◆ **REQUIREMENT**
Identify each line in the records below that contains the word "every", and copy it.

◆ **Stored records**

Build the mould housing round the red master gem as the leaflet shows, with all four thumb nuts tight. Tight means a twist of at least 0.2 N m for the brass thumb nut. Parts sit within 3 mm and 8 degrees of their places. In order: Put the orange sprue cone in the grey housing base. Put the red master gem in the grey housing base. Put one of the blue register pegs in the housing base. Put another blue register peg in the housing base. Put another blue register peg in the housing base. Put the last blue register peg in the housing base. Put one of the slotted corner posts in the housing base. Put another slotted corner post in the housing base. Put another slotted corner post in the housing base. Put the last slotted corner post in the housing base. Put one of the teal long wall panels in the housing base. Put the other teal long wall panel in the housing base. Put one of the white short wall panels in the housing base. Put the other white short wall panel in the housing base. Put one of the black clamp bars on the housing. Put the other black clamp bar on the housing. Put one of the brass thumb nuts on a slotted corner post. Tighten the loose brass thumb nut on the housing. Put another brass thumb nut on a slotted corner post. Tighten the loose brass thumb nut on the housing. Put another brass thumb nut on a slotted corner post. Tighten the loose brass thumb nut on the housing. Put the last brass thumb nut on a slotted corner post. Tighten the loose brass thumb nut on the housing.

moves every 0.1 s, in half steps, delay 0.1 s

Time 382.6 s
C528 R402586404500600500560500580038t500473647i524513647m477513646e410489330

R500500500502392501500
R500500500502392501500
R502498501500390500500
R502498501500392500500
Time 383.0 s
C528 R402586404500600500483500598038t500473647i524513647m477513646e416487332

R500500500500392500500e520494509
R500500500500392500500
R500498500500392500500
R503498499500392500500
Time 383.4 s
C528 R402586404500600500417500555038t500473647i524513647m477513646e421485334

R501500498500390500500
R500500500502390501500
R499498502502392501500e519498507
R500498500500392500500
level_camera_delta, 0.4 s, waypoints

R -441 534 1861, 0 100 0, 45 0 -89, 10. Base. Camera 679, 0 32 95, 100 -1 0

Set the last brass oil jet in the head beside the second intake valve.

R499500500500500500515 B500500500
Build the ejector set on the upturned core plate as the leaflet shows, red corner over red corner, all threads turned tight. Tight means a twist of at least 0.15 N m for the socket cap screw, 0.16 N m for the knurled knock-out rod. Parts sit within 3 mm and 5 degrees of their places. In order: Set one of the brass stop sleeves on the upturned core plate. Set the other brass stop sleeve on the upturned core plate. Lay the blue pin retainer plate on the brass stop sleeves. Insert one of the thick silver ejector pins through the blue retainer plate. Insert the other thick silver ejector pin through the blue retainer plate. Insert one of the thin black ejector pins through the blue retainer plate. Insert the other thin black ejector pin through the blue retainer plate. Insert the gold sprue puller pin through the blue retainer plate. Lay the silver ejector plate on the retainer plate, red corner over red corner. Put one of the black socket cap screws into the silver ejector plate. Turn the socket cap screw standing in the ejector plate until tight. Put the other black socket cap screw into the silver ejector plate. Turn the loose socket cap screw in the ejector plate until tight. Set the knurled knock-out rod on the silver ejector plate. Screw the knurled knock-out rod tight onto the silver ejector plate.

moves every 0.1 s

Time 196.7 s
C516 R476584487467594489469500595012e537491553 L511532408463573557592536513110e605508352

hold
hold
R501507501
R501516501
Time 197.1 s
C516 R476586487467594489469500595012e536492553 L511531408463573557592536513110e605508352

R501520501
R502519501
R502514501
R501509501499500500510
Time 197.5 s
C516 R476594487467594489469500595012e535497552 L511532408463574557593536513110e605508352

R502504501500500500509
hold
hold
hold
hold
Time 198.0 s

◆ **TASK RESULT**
moves every 0.1 s, in half steps, delay 0.1 s
moves every 0.1 s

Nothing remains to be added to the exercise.